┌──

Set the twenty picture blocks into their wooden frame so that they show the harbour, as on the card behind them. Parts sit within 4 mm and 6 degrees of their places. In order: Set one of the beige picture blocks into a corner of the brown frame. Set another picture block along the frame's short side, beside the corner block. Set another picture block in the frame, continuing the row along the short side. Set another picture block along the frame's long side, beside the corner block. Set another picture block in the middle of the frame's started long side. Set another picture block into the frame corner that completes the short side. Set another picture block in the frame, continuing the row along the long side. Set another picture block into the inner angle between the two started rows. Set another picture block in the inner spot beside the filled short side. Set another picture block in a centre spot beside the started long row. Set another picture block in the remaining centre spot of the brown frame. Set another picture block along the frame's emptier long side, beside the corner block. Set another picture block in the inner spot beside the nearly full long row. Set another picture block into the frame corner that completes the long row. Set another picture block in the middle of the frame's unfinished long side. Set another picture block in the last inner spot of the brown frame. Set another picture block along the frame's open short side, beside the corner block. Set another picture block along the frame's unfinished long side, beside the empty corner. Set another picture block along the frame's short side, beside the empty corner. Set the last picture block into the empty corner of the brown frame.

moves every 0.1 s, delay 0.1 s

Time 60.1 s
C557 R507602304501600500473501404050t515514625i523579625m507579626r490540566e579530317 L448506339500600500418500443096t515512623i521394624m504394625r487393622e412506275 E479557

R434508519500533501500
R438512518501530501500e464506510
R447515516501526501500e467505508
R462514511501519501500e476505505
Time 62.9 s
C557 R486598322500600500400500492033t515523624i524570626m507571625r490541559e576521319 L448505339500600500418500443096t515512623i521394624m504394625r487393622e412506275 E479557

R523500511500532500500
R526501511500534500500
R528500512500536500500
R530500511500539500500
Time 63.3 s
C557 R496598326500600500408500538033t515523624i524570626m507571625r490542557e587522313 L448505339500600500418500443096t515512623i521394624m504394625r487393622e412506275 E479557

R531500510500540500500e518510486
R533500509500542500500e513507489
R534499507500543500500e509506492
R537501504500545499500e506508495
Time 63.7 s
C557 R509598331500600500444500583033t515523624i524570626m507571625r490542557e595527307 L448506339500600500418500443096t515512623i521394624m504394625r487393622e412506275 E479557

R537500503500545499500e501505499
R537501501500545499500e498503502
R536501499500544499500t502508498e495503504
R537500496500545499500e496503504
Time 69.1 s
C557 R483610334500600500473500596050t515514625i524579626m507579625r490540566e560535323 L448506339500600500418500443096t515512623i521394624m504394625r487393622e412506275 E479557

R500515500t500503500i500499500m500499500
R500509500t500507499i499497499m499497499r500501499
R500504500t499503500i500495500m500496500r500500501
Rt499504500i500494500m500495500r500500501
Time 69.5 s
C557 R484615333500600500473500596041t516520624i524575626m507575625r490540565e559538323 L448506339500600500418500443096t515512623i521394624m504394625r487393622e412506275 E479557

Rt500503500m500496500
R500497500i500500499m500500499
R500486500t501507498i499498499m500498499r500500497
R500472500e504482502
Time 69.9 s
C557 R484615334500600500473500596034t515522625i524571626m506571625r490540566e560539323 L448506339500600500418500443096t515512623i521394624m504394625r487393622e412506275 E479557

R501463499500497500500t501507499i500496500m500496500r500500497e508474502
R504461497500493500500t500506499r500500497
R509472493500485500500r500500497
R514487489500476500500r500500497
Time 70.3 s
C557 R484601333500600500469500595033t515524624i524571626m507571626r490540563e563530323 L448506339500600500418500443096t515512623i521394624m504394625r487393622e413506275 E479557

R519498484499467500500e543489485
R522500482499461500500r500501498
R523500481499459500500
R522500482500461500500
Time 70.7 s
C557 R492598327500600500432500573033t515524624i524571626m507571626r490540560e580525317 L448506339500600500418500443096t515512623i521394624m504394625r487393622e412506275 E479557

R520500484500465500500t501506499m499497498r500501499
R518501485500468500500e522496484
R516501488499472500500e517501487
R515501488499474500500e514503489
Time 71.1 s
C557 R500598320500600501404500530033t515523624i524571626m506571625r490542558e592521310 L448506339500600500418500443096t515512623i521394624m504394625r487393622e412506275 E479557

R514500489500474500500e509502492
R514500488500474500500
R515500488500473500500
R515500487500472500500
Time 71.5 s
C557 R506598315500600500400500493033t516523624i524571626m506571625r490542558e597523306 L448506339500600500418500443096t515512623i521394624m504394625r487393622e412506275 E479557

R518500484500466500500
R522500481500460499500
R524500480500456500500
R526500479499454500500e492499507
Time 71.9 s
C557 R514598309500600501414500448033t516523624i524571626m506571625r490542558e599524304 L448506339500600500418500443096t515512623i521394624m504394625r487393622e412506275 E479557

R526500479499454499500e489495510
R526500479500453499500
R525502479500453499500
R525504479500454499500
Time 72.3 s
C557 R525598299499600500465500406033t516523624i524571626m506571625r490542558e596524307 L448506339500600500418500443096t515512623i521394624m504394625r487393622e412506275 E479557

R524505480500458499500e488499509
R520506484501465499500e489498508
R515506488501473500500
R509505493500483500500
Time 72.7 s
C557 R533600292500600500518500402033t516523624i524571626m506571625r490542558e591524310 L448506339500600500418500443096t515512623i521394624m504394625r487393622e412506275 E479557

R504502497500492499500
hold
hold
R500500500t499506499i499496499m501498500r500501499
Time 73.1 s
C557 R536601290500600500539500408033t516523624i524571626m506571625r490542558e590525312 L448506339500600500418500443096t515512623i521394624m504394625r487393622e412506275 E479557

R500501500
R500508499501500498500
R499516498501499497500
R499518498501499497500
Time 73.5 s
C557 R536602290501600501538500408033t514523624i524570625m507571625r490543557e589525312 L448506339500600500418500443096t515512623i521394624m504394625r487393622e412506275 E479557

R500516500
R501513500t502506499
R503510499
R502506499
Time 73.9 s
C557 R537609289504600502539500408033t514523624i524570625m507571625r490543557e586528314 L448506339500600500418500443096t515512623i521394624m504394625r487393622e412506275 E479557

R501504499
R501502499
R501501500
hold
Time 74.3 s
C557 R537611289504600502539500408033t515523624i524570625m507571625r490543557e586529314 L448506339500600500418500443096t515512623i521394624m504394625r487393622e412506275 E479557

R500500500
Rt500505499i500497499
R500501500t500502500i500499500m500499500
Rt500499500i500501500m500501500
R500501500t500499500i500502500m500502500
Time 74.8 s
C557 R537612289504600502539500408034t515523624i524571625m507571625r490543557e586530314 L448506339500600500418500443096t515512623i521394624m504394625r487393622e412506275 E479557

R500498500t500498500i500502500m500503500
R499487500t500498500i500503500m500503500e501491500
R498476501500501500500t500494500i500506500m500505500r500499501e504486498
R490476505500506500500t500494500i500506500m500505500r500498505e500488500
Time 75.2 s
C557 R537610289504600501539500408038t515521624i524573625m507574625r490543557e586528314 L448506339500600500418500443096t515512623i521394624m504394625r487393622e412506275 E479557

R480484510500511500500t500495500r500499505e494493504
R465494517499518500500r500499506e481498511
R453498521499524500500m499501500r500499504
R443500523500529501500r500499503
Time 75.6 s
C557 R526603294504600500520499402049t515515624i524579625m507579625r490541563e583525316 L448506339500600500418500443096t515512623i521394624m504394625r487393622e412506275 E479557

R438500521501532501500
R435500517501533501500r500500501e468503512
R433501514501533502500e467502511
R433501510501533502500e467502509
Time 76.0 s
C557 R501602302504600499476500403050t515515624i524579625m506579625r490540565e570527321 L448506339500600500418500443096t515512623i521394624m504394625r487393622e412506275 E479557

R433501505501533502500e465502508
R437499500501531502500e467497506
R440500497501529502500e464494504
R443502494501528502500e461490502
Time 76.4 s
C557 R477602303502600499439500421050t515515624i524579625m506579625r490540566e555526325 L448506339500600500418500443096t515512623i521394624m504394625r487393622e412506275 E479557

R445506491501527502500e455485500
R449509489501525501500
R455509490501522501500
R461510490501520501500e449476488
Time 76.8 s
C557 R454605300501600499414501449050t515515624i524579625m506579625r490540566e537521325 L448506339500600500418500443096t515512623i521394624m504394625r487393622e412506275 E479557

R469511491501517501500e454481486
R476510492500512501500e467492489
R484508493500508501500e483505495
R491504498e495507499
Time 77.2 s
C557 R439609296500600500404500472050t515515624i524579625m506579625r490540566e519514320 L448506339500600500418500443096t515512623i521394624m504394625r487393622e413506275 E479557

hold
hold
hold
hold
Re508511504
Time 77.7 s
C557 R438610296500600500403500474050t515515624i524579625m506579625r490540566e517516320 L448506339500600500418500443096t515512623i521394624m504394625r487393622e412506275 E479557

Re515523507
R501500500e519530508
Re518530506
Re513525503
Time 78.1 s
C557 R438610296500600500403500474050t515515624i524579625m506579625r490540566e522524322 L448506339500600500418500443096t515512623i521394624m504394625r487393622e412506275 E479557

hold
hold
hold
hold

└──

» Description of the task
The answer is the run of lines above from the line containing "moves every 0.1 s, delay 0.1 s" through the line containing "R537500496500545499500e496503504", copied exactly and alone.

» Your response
moves every 0.1 s, delay 0.1 s

Time 60.1 s
C557 R507602304501600500473501404050t515514625i523579625m507579626r490540566e579530317 L448506339500600500418500443096t515512623i521394624m504394625r487393622e412506275 E479557

R434508519500533501500
R438512518501530501500e464506510
R447515516501526501500e467505508
R462514511501519501500e476505505
Time 62.9 s
C557 R486598322500600500400500492033t515523624i524570626m507571625r490541559e576521319 L448505339500600500418500443096t515512623i521394624m504394625r487393622e412506275 E479557

R523500511500532500500
R526501511500534500500
R528500512500536500500
R530500511500539500500
Time 63.3 s
C557 R496598326500600500408500538033t515523624i524570626m507571625r490542557e587522313 L448505339500600500418500443096t515512623i521394624m504394625r487393622e412506275 E479557

R531500510500540500500e518510486
R533500509500542500500e513507489
R534499507500543500500e509506492
R537501504500545499500e506508495
Time 63.7 s
C557 R509598331500600500444500583033t515523624i524570626m507571625r490542557e595527307 L448506339500600500418500443096t515512623i521394624m504394625r487393622e412506275 E479557

R537500503500545499500e501505499
R537501501500545499500e498503502
R536501499500544499500t502508498e495503504
R537500496500545499500e496503504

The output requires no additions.